Gedoran pintu tetap kuabaikan. Meskipun Ibu terus-terusan berteriak aku masih enggan berhadapan dengannya. Rasanya aku masih belum bisa meredam emosiku untuk tak mendebatnya.

Dosa jika terus melawannya, tapi aku juga tak mau diam saja.

"Dina! Cepat keluar dan ngomong langsung sama si Akbar. Biar dia tahu perempuan seperti apa yang sudah dia nikahi. Bersikap kurang ajar pada mertua, bahkan berani membentak Ibu mertuanya sendiri!!"

Apa maksud perkataan Ibu?

 Dengan mata yang masih basah kuhapus sisa-sisa air mata dengan ujung kerudung. Lekas kubuka pintu dan menghadang langkah Ibu yang hendak menerobos ke dalam kamar. Ada benda persegi panjang berada di tangannya. Mungkin Ibu sebelumnya  sudah mengadu pada Mas Akbar.

"Ngomong apa, Bu? Apa yang harus kujelaskan dengan Mas Akbar, jika nyatanya selama ini  ternyata Ibu membenci dan memperlakukanku dengan tidak baik. Bahkan Ibu berani meludahiku, menampar dan membuang muka, serta melayangkan omongan-omongan yang tajam. Aku sakit, Bu!! Aku juga manusia biasa.  Aku belum pernah diperlakukan seperti ini oleh siapapun. Bahkan ayahku membesarkanku dengan sopan santun yang tinggi, didikan ilmu agama yang kuat. Tapi maaf, jika Ibu malah berkata kasar padaku, hanya karena aku bertanya kenapa Ibu selalu bersikap buruk, lalu apa salahnya, hah?!" 

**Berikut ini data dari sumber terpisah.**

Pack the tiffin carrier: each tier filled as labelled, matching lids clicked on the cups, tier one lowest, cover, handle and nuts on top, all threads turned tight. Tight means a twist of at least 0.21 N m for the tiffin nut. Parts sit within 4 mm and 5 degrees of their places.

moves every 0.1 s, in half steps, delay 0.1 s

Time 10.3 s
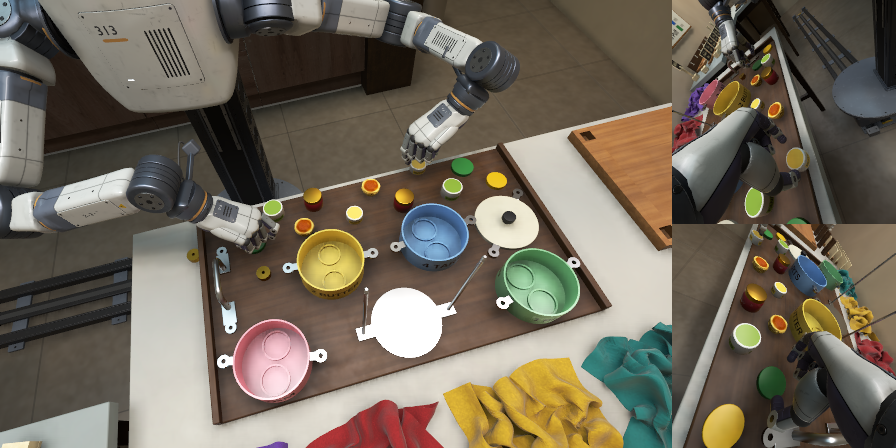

"Diam kamu!! Jangan berani-beraninya kamu membalikkan fakta. Apa yang kamu katakan tadi dan katakan sekarang  itu berbeda!!" 

"Apanya yang berbeda?!  Ibu yang bilang bahwa Ibu tidak suka padaku!!  Ibu membenciku dan tidak akan pernah menerimaku, iya kan?!"

Amarah sudah sampai di ubun-ubun. Bergolak dengan amarah yang mengalir dalam setiap tetesan darah.

"Menantu sialan!! Tunggu si Akbar pulang biar dia langsung menceraikanmu!!" Klik. Ibu langsung menekan tombol off. Mungkin dia sedang menelpon Mas Akbar agar pria itu mendengarkannya di ujung telepon. Entahlah. Suaranya yang samar tidak bisa aku dengar dengan jelas. Apalagi telingaku berdengung karena ucapan-ucapan Ibu yang menyakitkan.